TO OREGONIANS: THIS POST IS TONGUE-IN-CHEEK AND UTILIZES HYPERBOLE TO DESCRIBE YOUR FAIR STATE. DON’T TAKE IT PERSONALLY.
NEW ENGLANDERS: [WHISPERED TO ONE SIDE] BUT IT IS MOSTLY TRUE.
People in Oregon are crazy. I mean, they are crazy.
We spent two weeks in Corvallis, Oregon, with my grandfather and his wife Sandy. It was a great vacation, and it was awesome to get to know Sandy a little better. We enjoyed sitting in their living room, talking and teasing. Pap and Sandy were fantastic. Ariel had so much fun with them and misses them greatly. Nic and I miss them even more. It was a REALLY fantastic vacation.
But the people in Oregon are crazy.
Let me begin with their roads. There are two roads that run through Corvallis called 99W and 99E. Both of them are at times divided highways, and they run north and south. As if this weren’t befuddling enough, they intersect sometimes. In Portland, near the airport, there are these random flower boxes right in the middles of streets. They serve no purpose other than making you turn a little to the right and then left again on streets with no traffic. And then there is 80th Avenue, which has EXITS and is a four-land, divided highway. Even our GPS was confused by the way the streets work.
Then there is the food.

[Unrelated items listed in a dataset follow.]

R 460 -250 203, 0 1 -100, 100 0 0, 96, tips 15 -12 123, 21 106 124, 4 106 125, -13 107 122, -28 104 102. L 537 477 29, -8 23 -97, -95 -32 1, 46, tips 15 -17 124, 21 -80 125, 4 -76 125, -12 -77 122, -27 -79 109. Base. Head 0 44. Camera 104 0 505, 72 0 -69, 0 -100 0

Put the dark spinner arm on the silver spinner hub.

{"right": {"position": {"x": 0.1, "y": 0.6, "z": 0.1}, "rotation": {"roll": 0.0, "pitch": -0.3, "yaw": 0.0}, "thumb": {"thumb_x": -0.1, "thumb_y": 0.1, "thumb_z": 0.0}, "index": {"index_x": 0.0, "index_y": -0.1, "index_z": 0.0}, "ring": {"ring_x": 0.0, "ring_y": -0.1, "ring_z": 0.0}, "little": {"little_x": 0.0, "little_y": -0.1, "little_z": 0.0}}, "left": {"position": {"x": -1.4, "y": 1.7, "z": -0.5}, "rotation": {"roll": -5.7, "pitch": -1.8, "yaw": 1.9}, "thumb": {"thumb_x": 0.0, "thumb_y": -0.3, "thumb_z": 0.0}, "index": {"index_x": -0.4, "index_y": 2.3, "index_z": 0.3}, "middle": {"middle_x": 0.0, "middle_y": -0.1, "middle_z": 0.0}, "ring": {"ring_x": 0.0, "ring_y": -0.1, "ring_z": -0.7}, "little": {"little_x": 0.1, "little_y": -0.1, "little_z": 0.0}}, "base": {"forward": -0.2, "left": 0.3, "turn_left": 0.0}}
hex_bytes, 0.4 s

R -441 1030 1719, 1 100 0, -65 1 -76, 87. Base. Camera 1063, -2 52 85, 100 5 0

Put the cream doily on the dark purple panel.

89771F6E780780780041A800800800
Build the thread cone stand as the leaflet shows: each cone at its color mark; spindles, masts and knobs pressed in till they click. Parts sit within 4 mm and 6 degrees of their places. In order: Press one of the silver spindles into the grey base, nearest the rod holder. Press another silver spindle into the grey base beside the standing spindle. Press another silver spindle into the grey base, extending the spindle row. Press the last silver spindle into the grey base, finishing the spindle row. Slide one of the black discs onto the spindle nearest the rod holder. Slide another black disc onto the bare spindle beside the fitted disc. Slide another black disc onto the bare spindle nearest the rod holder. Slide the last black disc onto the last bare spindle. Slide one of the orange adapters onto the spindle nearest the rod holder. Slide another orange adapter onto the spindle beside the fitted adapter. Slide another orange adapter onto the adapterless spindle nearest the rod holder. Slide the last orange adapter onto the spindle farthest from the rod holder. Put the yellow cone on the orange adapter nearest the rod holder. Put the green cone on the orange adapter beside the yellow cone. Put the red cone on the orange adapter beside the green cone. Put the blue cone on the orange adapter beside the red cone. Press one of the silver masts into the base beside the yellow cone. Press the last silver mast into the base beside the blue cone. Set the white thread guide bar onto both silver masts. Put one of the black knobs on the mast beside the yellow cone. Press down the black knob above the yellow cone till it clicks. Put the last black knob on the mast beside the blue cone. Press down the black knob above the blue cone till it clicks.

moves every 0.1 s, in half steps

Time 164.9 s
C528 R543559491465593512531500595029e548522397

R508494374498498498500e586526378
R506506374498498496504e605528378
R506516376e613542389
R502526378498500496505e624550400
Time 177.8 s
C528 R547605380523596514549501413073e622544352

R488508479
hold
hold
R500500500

In Oregon, they don’t know how to make pizza or pasta. Don’t get me wrong. There are lots of places in the country without decent pizza, but usually there’s at least one place somewhere. We went to half a dozen places looking for decent pasta or pizza. What we got was Chef Boyardee or reheated store brand frozen pizza. (If you are ever in Newport, avoid the Cucina Pizza at ALL COSTS.)
And worst of all, NO DUNKIN’ DONUTS. This is an abomination of epic proportions! For some reason, DD just hasn’t caught on out there. There are next to no DD’s anywhere in the northwest. Starbucks is good coffee, but drinking it every day would turn your stomach inside out. There was nowhere to get a decent donut.

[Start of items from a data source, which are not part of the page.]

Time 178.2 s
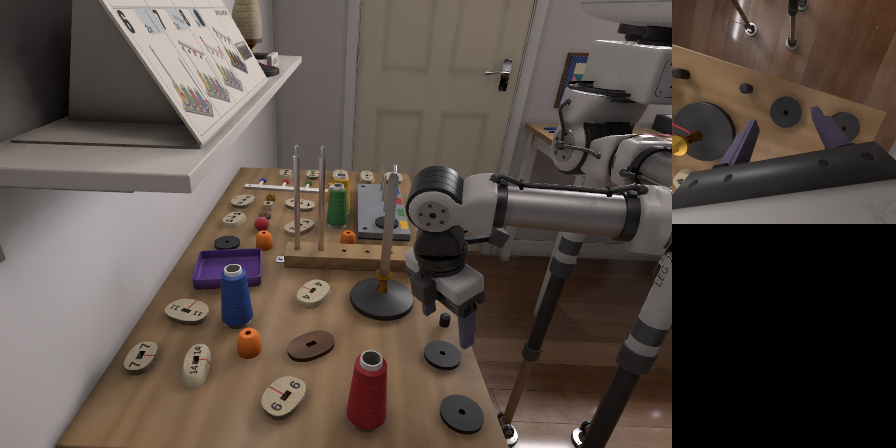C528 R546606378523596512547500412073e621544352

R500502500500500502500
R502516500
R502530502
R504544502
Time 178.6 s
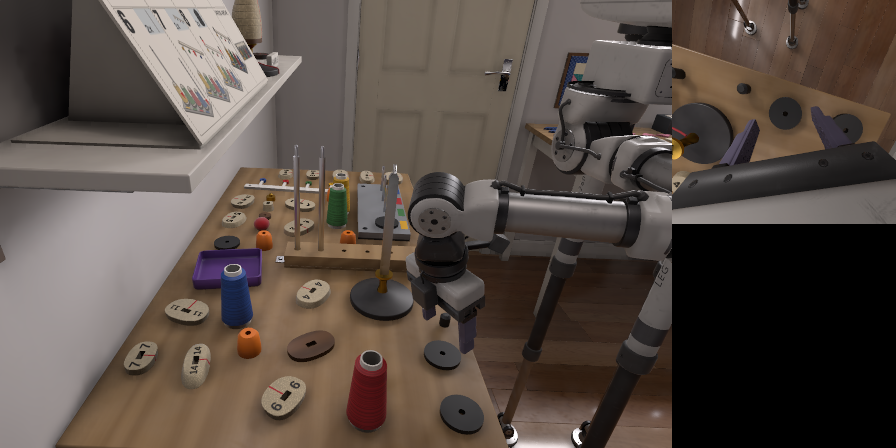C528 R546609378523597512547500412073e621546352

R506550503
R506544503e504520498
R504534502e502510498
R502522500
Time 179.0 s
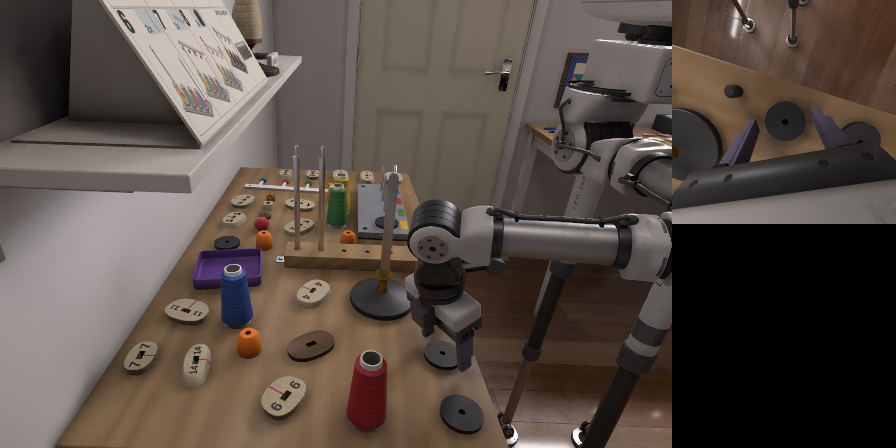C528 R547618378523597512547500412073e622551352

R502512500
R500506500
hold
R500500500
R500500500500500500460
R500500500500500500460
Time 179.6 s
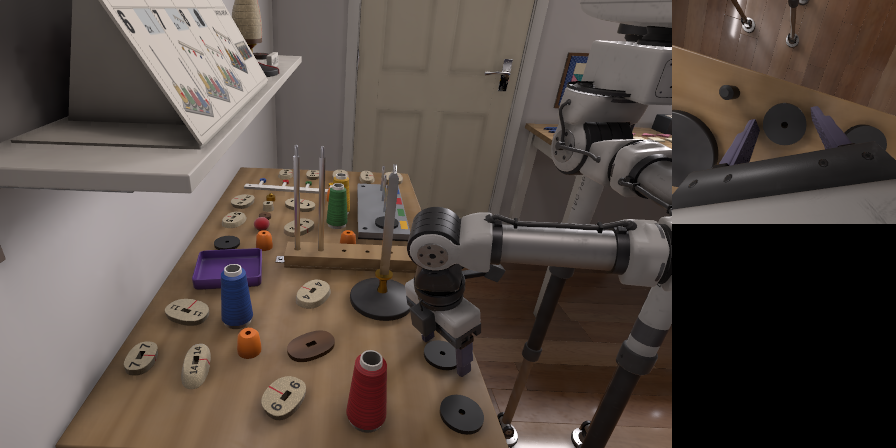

You think I am being unfair. At Subway, they had NO provolone or Swiss cheese. How do you have a Subway without CHEESE?
Third, Oregonians don’t know how to drive. There are two types of Oregonian drivers – the speed limit driver who stays in one lane and gets where he is going when he gets there. I don’t so much mind this person. The other is the reckless, rude and dangerous driver who shows no respect for anyone else in the road. He speeds. He brakes needlessly. He swerves across lanes of traffic. In New England we have rude drivers, no denying. But there was something just – I can’t find the word to describe it.
And then there was the personal rudeness of people. New Englanders are considered rude, but we generally appear to be rude because we keep to ourselves. We are abrupt and often hurried. In countless lines in Oregon, we had people cut in front of us, slam doors in our faces, and even jostle us. At a museum, I was reading a plaque to Ariel and I had a tour guide walk up right next to me, I mean TOUCHING ME, and just start talking over me. In line at Subway, two older men downright ignored Nichole repeatedly, even when EVERYONE ELSE in the restaurant could hear her asking them to move.

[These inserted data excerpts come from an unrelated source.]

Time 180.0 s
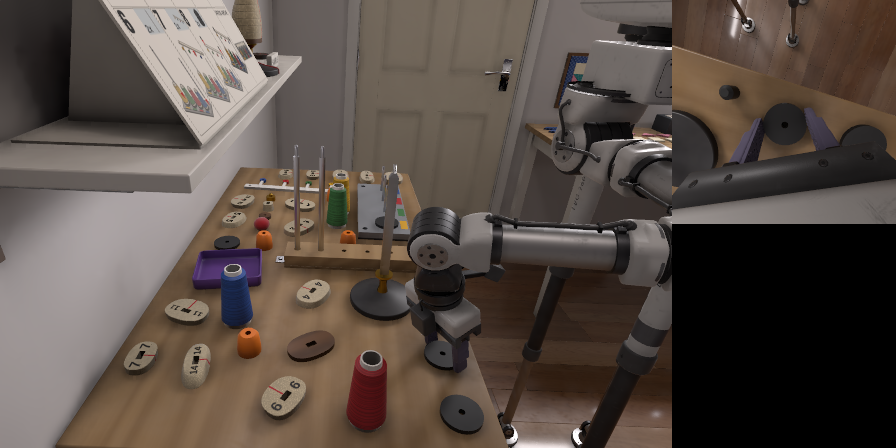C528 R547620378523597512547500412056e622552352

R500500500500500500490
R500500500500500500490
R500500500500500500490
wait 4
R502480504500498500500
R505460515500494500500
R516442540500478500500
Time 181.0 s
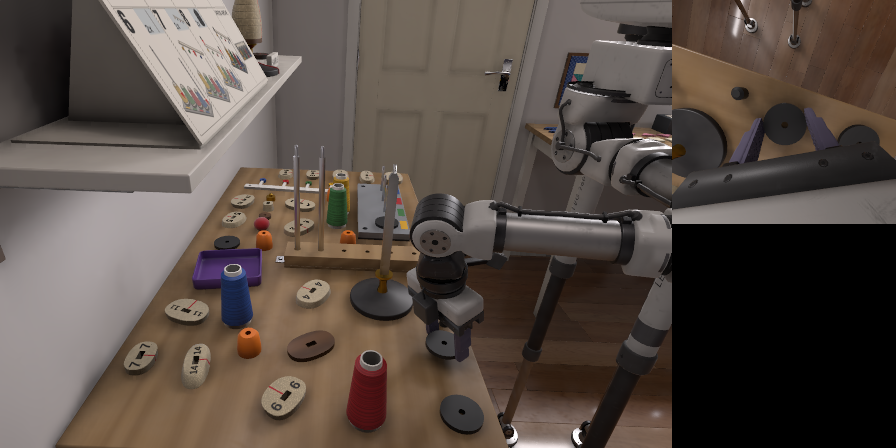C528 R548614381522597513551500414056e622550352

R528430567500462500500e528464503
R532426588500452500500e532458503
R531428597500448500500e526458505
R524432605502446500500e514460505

Now, let’s face it. People everywhere are crazy, and I am exaggerating for effect a little bit (but not much). People here in New England can be just as crazy, and our roads don’t make any more sense then the ones in Oregon. The real difference is that they are our roads.
New Hampshire is my home. It is where I am raising my daughter, where I minister and live. It is in my blood. I visit other places, but this is MY PLACE.
And that is one of the reasons I know I am called to minister and work for the cause of Christ here. I cannot imagine living and working anywhere else.
It is good to be home. And all joking aside, Oregon was great. We did lots of fun stuff as a family and generally enjoyed ourselves immensely…now if they only had a Dunkin’ Donuts.
Rod Gagnon says
We moved out west about a year ago, and found that in Colorado they also have crazy drivers that cut you off and act as if they have no rear view mirror. It took me a while to figure it out, but the difference is that no matter how rude a New England driver is and how close they get when they cut you off, they are (mostly) in control. Rude…too fast…but they know what they can get away with. In Colorado they are oblivious to any one else around them, which makes them truly dangerous. You haven’t faced fear until someone pulls in front of you from a dead stop when your doing 45 mph. And what makes it worse is that you pull up beside them and glare and they have no idea why your doing it.